Post submitted by Jordan Dashow, former Federal Policy Manager
Today, Chapin Hall at the University of Chicago released a new report on youth homelessness, Missed Opportunities: National Estimates, which found that LGBTQ young adults had a 120 percent higher risk of reporting homelessness compared to youth who identified as heterosexual and cisgender. The report also found that one in 30 youth ages 13-17 experienced a form of homelessness over a 12-month period and one in 10 young adults ages 18-25 experienced a form of homelessness over a 12-month period.
These findings are consistent with other research that also shows that LGBTQ youth are overrepresented among the homeless. Estimates show that LGBTQ youth comprise up to 40 percent of the total unaccompanied homeless youth population, even though they make up five to 10 percent of the overall youth population. Earlier this year, HRC Youth Ambassador Justin Jones discussed his experience as a homeless LGBTQ youth with HRC.
LGBTQ youth aren’t the only population that disproportionately experience homelessness, according to the data released today. Other young adult populations experiencing disproportionate rates of homelessness include Black and African American youth, Hispanic non-white youth, unmarried parenting youth, youth with less than a high school diploma or GED certificate and youth reporting annual household income of less than $24,000.

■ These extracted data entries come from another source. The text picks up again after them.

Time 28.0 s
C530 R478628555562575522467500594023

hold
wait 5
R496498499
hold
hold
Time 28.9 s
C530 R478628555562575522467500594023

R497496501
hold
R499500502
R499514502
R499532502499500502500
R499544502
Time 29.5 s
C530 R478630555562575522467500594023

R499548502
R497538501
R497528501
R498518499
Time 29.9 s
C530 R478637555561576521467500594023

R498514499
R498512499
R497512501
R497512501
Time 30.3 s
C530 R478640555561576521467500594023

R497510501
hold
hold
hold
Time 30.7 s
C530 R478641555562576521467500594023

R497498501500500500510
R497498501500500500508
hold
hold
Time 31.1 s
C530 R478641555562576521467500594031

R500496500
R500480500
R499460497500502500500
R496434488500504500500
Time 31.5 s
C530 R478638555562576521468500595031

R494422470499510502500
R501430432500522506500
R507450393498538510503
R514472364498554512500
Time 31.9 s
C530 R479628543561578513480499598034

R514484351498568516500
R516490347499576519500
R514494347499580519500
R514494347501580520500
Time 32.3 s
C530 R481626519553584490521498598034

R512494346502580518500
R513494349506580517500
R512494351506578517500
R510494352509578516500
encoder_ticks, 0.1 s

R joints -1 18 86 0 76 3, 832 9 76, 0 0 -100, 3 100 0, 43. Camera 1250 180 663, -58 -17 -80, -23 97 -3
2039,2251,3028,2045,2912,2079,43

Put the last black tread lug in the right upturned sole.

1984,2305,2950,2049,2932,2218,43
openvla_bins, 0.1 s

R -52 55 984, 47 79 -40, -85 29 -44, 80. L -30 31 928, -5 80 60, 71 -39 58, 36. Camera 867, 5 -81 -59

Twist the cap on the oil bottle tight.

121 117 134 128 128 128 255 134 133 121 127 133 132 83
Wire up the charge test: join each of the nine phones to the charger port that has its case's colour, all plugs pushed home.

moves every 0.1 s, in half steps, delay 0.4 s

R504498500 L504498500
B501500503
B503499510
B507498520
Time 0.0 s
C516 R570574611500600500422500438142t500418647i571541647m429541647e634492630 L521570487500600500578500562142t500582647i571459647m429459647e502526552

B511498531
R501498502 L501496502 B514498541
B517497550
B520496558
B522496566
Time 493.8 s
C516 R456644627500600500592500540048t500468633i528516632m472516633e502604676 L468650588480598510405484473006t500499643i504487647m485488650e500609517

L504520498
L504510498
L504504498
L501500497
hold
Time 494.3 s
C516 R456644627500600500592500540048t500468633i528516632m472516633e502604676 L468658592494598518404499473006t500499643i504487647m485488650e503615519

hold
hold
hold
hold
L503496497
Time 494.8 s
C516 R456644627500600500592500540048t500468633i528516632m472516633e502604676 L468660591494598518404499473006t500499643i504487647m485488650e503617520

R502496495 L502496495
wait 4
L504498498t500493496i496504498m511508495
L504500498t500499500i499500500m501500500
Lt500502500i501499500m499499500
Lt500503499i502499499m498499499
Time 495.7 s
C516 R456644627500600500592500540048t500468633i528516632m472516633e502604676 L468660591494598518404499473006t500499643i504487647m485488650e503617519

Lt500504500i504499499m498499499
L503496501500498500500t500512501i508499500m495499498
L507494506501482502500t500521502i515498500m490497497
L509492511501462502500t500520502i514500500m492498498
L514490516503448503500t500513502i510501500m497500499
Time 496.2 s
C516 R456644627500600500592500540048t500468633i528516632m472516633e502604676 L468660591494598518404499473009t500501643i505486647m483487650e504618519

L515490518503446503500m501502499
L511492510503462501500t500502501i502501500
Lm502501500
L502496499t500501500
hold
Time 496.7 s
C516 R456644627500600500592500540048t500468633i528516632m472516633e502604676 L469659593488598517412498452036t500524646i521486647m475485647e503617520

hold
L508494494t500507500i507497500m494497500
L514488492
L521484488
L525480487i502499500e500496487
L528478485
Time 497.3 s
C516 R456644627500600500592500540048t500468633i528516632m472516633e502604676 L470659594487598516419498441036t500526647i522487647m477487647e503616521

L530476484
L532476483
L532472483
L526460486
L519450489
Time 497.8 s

The consequences of homelessness, particularly for LGBTQ youth, are far reaching and can last a lifetime. Homelessness is harmful to mental and physical health, and youth who are homeless are at an increased risk for sexual abuse and exploitation, chemical and alcohol dependency, social stigma and discrimination. These youth also experience lower levels of long-term educational attainment—placing them at an even greater disadvantage when they enter the job market. Growing up without the critical family and social safety nets so many young people rely on results in catastrophic consequences for economic stability, educational attainment and life expectancy.
Little support exists at the federal level to provide funding for programs that improve family relationships and reduce homelessness among LGBTQ youth. As a result, homeless youth, particularly LGBTQ youth, continue to face severe obstacles in their emotional and professional development.
That is why HRC endorsed the bipartisan Runaway and Homeless Youth and Trafficking Prevention Act (RHYTPA), which would reauthorize essential Runaway and Homeless Youth Act programs, including prevention, emergency shelters, street outreach, transitional living and assistance in rural areas. Notably, RHYTPA includes much needed updates to the current Runaway and Homeless Youth Act programs, including an explicit non-discrimination provision that would prohibit any provider of these services from discriminating against youth based on their race, color, religion, national origin, sex, gender identity, sexual orientation or disability.